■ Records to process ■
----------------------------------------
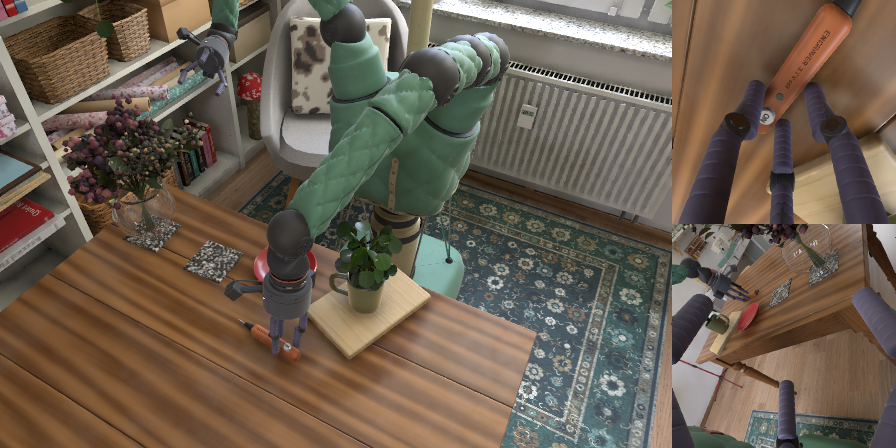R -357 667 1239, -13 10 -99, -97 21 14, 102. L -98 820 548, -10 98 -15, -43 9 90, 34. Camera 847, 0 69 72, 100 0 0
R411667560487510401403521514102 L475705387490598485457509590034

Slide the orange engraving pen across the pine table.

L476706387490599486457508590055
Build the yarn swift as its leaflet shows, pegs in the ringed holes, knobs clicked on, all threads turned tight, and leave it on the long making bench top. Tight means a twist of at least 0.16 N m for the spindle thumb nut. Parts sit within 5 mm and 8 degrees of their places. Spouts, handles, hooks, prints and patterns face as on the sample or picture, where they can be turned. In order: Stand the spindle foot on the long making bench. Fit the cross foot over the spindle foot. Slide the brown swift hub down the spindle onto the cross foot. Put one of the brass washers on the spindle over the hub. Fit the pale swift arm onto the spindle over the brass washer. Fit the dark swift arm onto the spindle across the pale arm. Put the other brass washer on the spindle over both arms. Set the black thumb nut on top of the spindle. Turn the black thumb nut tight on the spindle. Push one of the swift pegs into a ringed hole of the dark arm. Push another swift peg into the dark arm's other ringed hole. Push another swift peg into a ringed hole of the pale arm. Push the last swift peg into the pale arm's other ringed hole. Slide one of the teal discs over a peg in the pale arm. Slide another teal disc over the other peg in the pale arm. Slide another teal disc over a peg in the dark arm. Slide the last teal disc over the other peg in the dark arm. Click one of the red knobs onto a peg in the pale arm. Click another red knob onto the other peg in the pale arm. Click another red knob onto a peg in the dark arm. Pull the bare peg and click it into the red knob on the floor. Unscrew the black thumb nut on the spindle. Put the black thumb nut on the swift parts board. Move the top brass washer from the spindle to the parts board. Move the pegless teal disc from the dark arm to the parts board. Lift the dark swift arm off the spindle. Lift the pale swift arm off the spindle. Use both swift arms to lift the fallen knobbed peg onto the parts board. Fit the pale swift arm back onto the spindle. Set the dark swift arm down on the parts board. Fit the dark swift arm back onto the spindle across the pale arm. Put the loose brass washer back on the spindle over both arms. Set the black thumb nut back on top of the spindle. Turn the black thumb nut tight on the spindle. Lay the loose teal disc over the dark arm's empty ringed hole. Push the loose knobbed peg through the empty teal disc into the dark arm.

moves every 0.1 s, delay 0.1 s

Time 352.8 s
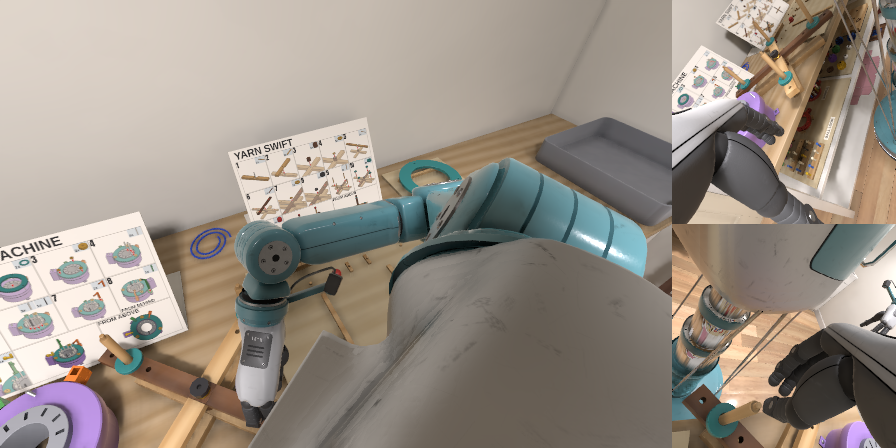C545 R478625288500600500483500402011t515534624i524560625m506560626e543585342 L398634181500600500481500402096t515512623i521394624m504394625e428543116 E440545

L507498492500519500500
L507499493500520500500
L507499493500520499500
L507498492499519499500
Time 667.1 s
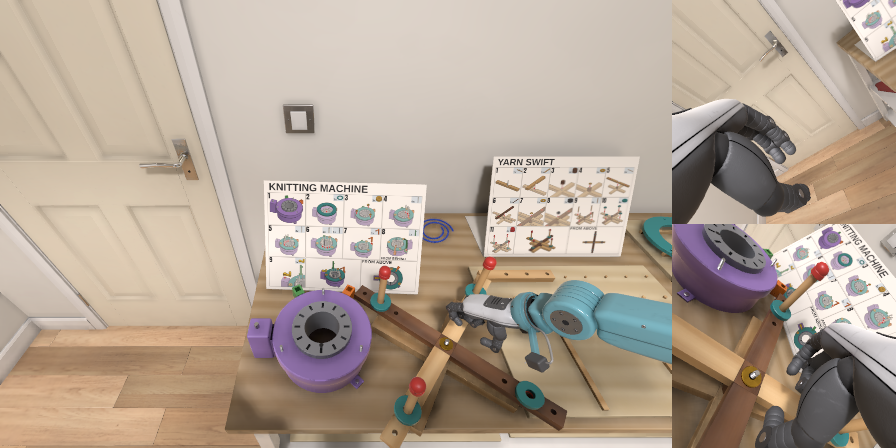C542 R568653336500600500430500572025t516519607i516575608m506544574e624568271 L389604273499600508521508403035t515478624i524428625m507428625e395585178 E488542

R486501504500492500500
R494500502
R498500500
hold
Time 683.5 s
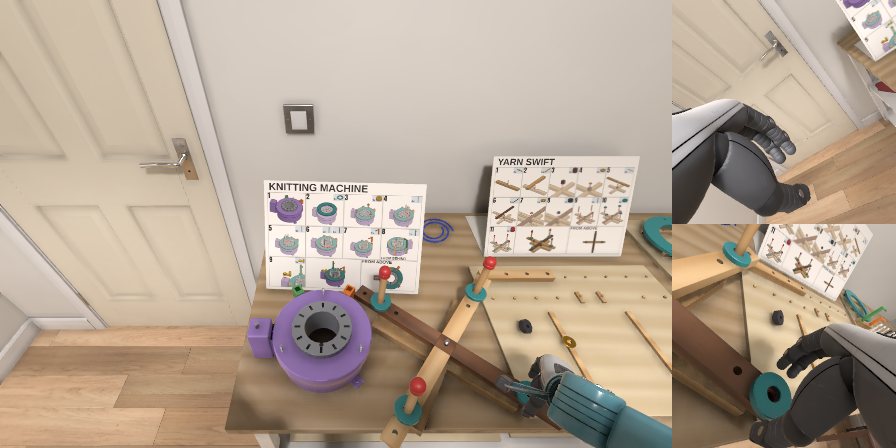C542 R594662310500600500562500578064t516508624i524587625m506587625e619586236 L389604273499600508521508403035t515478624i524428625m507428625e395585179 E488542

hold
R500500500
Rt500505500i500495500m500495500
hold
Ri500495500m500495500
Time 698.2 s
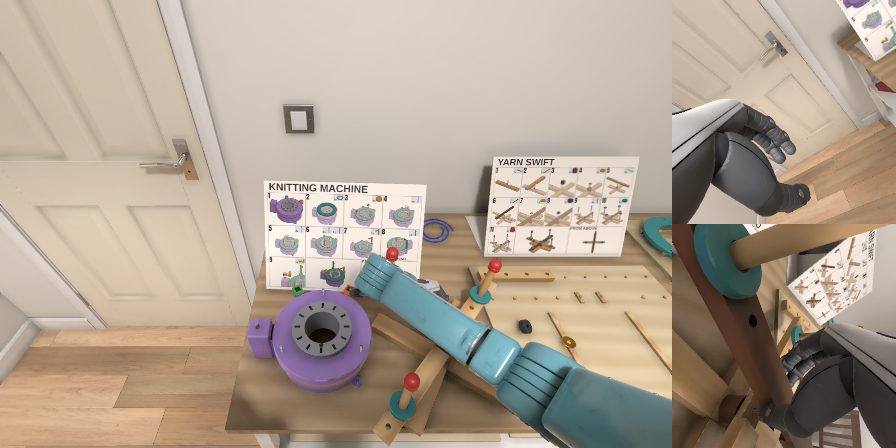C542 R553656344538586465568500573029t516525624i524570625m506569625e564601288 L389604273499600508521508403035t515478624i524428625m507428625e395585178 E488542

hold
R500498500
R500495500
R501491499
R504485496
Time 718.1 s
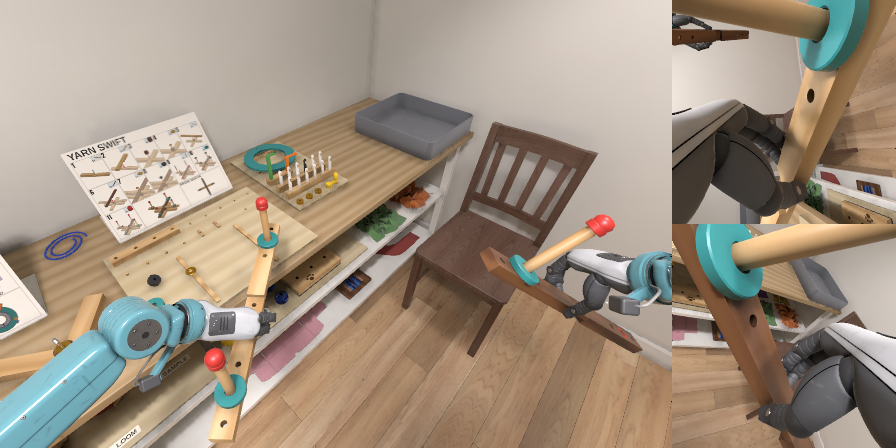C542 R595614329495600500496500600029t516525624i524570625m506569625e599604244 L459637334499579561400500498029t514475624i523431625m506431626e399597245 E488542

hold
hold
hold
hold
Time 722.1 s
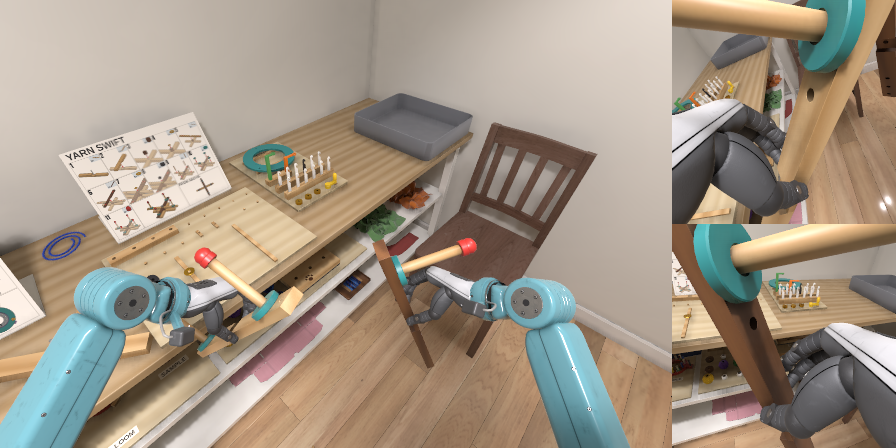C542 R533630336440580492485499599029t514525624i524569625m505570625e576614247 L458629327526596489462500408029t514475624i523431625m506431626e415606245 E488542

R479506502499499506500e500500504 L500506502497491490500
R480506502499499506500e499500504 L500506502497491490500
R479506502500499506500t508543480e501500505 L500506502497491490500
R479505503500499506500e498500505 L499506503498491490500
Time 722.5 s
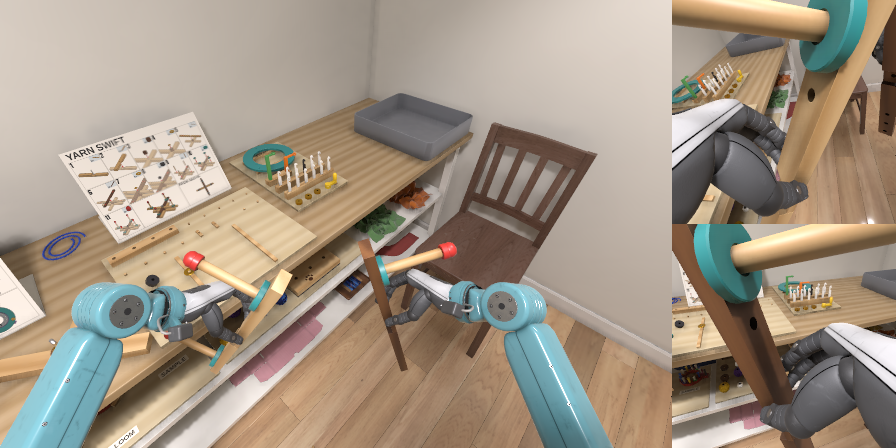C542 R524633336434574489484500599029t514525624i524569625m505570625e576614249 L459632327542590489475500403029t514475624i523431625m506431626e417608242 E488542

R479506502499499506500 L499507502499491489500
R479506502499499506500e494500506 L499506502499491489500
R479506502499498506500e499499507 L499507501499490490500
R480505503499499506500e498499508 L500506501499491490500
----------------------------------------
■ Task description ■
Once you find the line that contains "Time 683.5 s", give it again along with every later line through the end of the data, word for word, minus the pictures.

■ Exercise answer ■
Time 683.5 s
C542 R594662310500600500562500578064t516508624i524587625m506587625e619586236 L389604273499600508521508403035t515478624i524428625m507428625e395585179 E488542

hold
R500500500
Rt500505500i500495500m500495500
hold
Ri500495500m500495500
Time 698.2 s
C542 R553656344538586465568500573029t516525624i524570625m506569625e564601288 L389604273499600508521508403035t515478624i524428625m507428625e395585178 E488542

hold
R500498500
R500495500
R501491499
R504485496
Time 718.1 s
C542 R595614329495600500496500600029t516525624i524570625m506569625e599604244 L459637334499579561400500498029t514475624i523431625m506431626e399597245 E488542

hold
hold
hold
hold
Time 722.1 s
C542 R533630336440580492485499599029t514525624i524569625m505570625e576614247 L458629327526596489462500408029t514475624i523431625m506431626e415606245 E488542

R479506502499499506500e500500504 L500506502497491490500
R480506502499499506500e499500504 L500506502497491490500
R479506502500499506500t508543480e501500505 L500506502497491490500
R479505503500499506500e498500505 L499506503498491490500
Time 722.5 s
C542 R524633336434574489484500599029t514525624i524569625m505570625e576614249 L459632327542590489475500403029t514475624i523431625m506431626e417608242 E488542

R479506502499499506500 L499507502499491489500
R479506502499499506500e494500506 L499506502499491489500
R479506502499498506500e499499507 L499507501499490490500
R480505503499499506500e498499508 L500506501499491490500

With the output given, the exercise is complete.